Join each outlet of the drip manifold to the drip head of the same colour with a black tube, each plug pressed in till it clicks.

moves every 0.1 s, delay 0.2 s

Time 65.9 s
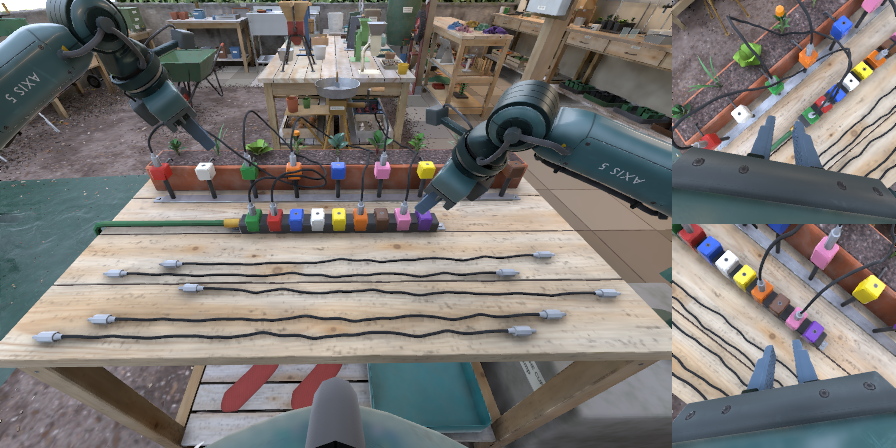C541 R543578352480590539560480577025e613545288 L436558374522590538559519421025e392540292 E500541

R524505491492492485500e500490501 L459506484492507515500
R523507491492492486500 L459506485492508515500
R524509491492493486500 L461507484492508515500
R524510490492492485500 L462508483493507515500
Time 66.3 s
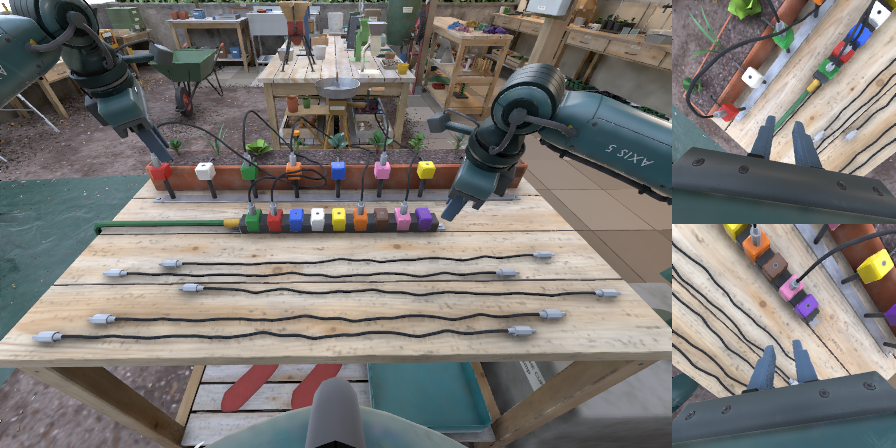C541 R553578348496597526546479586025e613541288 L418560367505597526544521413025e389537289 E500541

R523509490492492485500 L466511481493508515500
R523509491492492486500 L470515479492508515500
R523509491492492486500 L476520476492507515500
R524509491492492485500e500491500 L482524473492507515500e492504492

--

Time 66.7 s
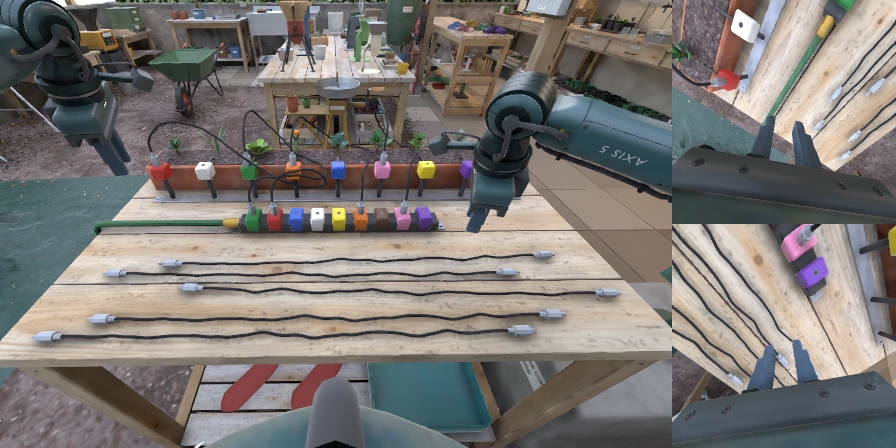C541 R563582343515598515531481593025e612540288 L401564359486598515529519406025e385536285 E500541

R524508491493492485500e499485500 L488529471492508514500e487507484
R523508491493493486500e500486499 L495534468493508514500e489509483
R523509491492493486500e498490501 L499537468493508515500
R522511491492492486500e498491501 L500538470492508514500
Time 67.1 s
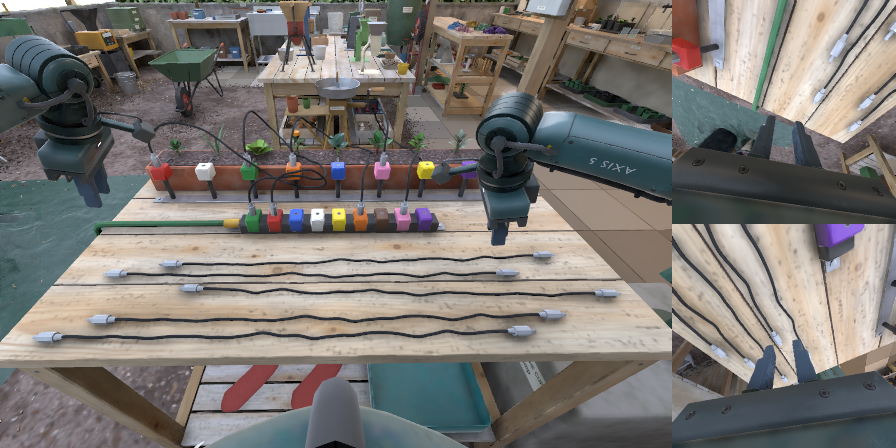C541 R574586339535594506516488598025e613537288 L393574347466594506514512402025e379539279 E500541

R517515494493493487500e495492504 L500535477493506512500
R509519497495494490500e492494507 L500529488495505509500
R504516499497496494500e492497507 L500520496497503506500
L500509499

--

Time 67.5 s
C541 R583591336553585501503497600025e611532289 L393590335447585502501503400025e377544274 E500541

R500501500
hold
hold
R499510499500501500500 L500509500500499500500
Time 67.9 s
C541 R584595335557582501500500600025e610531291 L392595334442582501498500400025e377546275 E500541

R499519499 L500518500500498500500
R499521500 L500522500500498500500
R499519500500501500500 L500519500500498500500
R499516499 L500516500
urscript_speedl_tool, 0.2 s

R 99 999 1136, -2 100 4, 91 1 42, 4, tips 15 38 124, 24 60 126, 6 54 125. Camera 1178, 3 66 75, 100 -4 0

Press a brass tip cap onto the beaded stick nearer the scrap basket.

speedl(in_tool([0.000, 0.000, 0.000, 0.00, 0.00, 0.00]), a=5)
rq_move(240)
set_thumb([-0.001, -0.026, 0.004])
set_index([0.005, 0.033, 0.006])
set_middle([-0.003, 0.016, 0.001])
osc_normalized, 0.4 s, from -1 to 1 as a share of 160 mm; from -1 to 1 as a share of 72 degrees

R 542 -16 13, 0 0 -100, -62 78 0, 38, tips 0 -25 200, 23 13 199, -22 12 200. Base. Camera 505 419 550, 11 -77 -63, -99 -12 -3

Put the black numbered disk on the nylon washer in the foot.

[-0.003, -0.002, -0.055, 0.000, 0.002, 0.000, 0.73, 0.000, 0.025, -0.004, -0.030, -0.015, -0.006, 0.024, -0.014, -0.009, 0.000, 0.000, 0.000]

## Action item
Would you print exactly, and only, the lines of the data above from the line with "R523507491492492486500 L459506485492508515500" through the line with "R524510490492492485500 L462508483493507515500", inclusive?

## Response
R523507491492492486500 L459506485492508515500
R524509491492493486500 L461507484492508515500
R524510490492492485500 L462508483493507515500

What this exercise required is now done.